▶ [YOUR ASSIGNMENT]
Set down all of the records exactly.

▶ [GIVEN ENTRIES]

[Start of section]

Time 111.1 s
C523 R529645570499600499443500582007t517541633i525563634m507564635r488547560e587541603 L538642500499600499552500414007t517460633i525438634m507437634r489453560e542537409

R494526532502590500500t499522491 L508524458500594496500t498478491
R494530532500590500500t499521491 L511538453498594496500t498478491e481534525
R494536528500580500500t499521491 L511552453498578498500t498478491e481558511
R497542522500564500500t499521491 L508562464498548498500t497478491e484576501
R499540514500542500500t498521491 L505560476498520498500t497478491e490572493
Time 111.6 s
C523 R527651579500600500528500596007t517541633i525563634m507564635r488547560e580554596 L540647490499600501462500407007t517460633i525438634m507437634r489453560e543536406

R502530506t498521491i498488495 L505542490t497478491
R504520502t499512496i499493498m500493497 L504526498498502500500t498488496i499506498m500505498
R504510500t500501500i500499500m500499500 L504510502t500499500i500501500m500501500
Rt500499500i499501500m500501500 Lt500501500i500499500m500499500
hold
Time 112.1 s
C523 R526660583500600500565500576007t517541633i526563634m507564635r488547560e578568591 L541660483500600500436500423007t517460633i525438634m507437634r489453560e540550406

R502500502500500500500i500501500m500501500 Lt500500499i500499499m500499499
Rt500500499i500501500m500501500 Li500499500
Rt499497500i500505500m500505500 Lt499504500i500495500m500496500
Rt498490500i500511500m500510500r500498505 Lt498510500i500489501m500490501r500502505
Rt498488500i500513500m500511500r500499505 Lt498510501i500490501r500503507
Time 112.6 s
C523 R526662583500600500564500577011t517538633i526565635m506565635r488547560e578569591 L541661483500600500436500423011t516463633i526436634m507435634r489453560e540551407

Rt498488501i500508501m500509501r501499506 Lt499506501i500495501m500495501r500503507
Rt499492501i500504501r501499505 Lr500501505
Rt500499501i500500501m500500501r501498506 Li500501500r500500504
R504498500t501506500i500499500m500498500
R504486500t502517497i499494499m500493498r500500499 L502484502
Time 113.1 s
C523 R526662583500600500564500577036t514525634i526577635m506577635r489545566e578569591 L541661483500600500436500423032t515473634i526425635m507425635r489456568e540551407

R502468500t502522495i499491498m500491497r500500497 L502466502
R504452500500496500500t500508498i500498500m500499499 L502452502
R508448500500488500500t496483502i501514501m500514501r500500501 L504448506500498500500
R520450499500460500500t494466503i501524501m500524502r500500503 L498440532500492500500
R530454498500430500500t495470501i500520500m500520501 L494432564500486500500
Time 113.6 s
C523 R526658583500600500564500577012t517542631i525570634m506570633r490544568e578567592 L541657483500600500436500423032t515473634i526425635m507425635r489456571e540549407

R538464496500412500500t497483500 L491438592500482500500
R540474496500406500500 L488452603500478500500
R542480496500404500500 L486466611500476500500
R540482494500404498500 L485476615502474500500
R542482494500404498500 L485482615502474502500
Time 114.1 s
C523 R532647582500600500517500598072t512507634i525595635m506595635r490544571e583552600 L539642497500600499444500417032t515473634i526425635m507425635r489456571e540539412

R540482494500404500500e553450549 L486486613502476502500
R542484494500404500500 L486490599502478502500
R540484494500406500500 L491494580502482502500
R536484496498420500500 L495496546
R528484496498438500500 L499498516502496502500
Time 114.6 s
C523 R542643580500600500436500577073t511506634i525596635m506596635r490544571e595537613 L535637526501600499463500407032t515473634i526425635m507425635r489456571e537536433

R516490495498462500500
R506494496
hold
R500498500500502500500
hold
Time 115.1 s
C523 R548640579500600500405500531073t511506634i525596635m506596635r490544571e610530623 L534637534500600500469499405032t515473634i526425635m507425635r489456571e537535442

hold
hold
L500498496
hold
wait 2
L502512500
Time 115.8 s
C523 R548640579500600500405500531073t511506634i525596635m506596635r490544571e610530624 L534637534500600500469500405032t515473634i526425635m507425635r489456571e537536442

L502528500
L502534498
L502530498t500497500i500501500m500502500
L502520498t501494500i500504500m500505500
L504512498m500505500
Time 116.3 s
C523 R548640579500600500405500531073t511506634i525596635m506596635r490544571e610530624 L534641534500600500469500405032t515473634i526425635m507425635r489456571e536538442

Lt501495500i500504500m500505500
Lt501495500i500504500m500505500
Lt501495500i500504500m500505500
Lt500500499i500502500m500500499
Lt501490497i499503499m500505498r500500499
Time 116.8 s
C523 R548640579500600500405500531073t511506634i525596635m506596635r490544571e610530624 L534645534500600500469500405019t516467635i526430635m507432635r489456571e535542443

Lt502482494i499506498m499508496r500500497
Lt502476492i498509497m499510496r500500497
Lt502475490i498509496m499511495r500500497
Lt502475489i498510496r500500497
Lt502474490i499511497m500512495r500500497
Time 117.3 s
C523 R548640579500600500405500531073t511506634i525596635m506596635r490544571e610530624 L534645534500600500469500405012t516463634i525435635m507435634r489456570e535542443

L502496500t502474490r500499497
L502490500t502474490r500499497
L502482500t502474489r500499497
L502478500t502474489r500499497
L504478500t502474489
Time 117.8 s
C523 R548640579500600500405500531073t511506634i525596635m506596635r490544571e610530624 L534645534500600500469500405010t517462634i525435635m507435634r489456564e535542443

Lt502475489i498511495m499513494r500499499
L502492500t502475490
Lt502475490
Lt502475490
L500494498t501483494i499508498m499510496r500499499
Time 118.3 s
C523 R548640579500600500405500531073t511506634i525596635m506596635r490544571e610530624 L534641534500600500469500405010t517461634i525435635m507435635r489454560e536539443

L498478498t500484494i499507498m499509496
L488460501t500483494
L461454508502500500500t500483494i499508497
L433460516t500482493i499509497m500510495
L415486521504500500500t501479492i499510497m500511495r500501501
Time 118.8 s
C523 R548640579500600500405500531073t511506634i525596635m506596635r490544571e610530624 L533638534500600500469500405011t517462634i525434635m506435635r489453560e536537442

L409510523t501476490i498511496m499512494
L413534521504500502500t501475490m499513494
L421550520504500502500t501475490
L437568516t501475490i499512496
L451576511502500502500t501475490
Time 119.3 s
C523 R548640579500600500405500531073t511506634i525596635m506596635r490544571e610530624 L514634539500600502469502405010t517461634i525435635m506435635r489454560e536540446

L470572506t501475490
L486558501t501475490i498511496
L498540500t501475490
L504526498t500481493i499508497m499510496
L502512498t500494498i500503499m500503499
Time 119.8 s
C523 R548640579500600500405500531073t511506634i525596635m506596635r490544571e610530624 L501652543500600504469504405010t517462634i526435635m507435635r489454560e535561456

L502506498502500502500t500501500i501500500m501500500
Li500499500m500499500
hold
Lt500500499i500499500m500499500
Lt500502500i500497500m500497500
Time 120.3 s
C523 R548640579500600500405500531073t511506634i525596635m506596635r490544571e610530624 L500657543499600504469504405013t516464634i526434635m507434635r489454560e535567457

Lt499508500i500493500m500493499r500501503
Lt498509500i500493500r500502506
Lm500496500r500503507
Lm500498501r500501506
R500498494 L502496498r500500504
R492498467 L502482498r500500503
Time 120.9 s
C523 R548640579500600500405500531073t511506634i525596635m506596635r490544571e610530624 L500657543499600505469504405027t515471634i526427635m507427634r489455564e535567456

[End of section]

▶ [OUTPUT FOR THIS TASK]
Time 111.1 s
C523 R529645570499600499443500582007t517541633i525563634m507564635r488547560e587541603 L538642500499600499552500414007t517460633i525438634m507437634r489453560e542537409

R494526532502590500500t499522491 L508524458500594496500t498478491
R494530532500590500500t499521491 L511538453498594496500t498478491e481534525
R494536528500580500500t499521491 L511552453498578498500t498478491e481558511
R497542522500564500500t499521491 L508562464498548498500t497478491e484576501
R499540514500542500500t498521491 L505560476498520498500t497478491e490572493
Time 111.6 s
C523 R527651579500600500528500596007t517541633i525563634m507564635r488547560e580554596 L540647490499600501462500407007t517460633i525438634m507437634r489453560e543536406

R502530506t498521491i498488495 L505542490t497478491
R504520502t499512496i499493498m500493497 L504526498498502500500t498488496i499506498m500505498
R504510500t500501500i500499500m500499500 L504510502t500499500i500501500m500501500
Rt500499500i499501500m500501500 Lt500501500i500499500m500499500
hold
Time 112.1 s
C523 R526660583500600500565500576007t517541633i526563634m507564635r488547560e578568591 L541660483500600500436500423007t517460633i525438634m507437634r489453560e540550406

R502500502500500500500i500501500m500501500 Lt500500499i500499499m500499499
Rt500500499i500501500m500501500 Li500499500
Rt499497500i500505500m500505500 Lt499504500i500495500m500496500
Rt498490500i500511500m500510500r500498505 Lt498510500i500489501m500490501r500502505
Rt498488500i500513500m500511500r500499505 Lt498510501i500490501r500503507
Time 112.6 s
C523 R526662583500600500564500577011t517538633i526565635m506565635r488547560e578569591 L541661483500600500436500423011t516463633i526436634m507435634r489453560e540551407

Rt498488501i500508501m500509501r501499506 Lt499506501i500495501m500495501r500503507
Rt499492501i500504501r501499505 Lr500501505
Rt500499501i500500501m500500501r501498506 Li500501500r500500504
R504498500t501506500i500499500m500498500
R504486500t502517497i499494499m500493498r500500499 L502484502
Time 113.1 s
C523 R526662583500600500564500577036t514525634i526577635m506577635r489545566e578569591 L541661483500600500436500423032t515473634i526425635m507425635r489456568e540551407

R502468500t502522495i499491498m500491497r500500497 L502466502
R504452500500496500500t500508498i500498500m500499499 L502452502
R508448500500488500500t496483502i501514501m500514501r500500501 L504448506500498500500
R520450499500460500500t494466503i501524501m500524502r500500503 L498440532500492500500
R530454498500430500500t495470501i500520500m500520501 L494432564500486500500
Time 113.6 s
C523 R526658583500600500564500577012t517542631i525570634m506570633r490544568e578567592 L541657483500600500436500423032t515473634i526425635m507425635r489456571e540549407

R538464496500412500500t497483500 L491438592500482500500
R540474496500406500500 L488452603500478500500
R542480496500404500500 L486466611500476500500
R540482494500404498500 L485476615502474500500
R542482494500404498500 L485482615502474502500
Time 114.1 s
C523 R532647582500600500517500598072t512507634i525595635m506595635r490544571e583552600 L539642497500600499444500417032t515473634i526425635m507425635r489456571e540539412

R540482494500404500500e553450549 L486486613502476502500
R542484494500404500500 L486490599502478502500
R540484494500406500500 L491494580502482502500
R536484496498420500500 L495496546
R528484496498438500500 L499498516502496502500
Time 114.6 s
C523 R542643580500600500436500577073t511506634i525596635m506596635r490544571e595537613 L535637526501600499463500407032t515473634i526425635m507425635r489456571e537536433

R516490495498462500500
R506494496
hold
R500498500500502500500
hold
Time 115.1 s
C523 R548640579500600500405500531073t511506634i525596635m506596635r490544571e610530623 L534637534500600500469499405032t515473634i526425635m507425635r489456571e537535442

hold
hold
L500498496
hold
wait 2
L502512500
Time 115.8 s
C523 R548640579500600500405500531073t511506634i525596635m506596635r490544571e610530624 L534637534500600500469500405032t515473634i526425635m507425635r489456571e537536442

L502528500
L502534498
L502530498t500497500i500501500m500502500
L502520498t501494500i500504500m500505500
L504512498m500505500
Time 116.3 s
C523 R548640579500600500405500531073t511506634i525596635m506596635r490544571e610530624 L534641534500600500469500405032t515473634i526425635m507425635r489456571e536538442

Lt501495500i500504500m500505500
Lt501495500i500504500m500505500
Lt501495500i500504500m500505500
Lt500500499i500502500m500500499
Lt501490497i499503499m500505498r500500499
Time 116.8 s
C523 R548640579500600500405500531073t511506634i525596635m506596635r490544571e610530624 L534645534500600500469500405019t516467635i526430635m507432635r489456571e535542443

Lt502482494i499506498m499508496r500500497
Lt502476492i498509497m499510496r500500497
Lt502475490i498509496m499511495r500500497
Lt502475489i498510496r500500497
Lt502474490i499511497m500512495r500500497
Time 117.3 s
C523 R548640579500600500405500531073t511506634i525596635m506596635r490544571e610530624 L534645534500600500469500405012t516463634i525435635m507435634r489456570e535542443

L502496500t502474490r500499497
L502490500t502474490r500499497
L502482500t502474489r500499497
L502478500t502474489r500499497
L504478500t502474489
Time 117.8 s
C523 R548640579500600500405500531073t511506634i525596635m506596635r490544571e610530624 L534645534500600500469500405010t517462634i525435635m507435634r489456564e535542443

Lt502475489i498511495m499513494r500499499
L502492500t502475490
Lt502475490
Lt502475490
L500494498t501483494i499508498m499510496r500499499
Time 118.3 s
C523 R548640579500600500405500531073t511506634i525596635m506596635r490544571e610530624 L534641534500600500469500405010t517461634i525435635m507435635r489454560e536539443

L498478498t500484494i499507498m499509496
L488460501t500483494
L461454508502500500500t500483494i499508497
L433460516t500482493i499509497m500510495
L415486521504500500500t501479492i499510497m500511495r500501501
Time 118.8 s
C523 R548640579500600500405500531073t511506634i525596635m506596635r490544571e610530624 L533638534500600500469500405011t517462634i525434635m506435635r489453560e536537442

L409510523t501476490i498511496m499512494
L413534521504500502500t501475490m499513494
L421550520504500502500t501475490
L437568516t501475490i499512496
L451576511502500502500t501475490
Time 119.3 s
C523 R548640579500600500405500531073t511506634i525596635m506596635r490544571e610530624 L514634539500600502469502405010t517461634i525435635m506435635r489454560e536540446

L470572506t501475490
L486558501t501475490i498511496
L498540500t501475490
L504526498t500481493i499508497m499510496
L502512498t500494498i500503499m500503499
Time 119.8 s
C523 R548640579500600500405500531073t511506634i525596635m506596635r490544571e610530624 L501652543500600504469504405010t517462634i526435635m507435635r489454560e535561456

L502506498502500502500t500501500i501500500m501500500
Li500499500m500499500
hold
Lt500500499i500499500m500499500
Lt500502500i500497500m500497500
Time 120.3 s
C523 R548640579500600500405500531073t511506634i525596635m506596635r490544571e610530624 L500657543499600504469504405013t516464634i526434635m507434635r489454560e535567457

Lt499508500i500493500m500493499r500501503
Lt498509500i500493500r500502506
Lm500496500r500503507
Lm500498501r500501506
R500498494 L502496498r500500504
R492498467 L502482498r500500503
Time 120.9 s
C523 R548640579500600500405500531073t511506634i525596635m506596635r490544571e610530624 L500657543499600505469504405027t515471634i526427635m507427634r489455564e535567456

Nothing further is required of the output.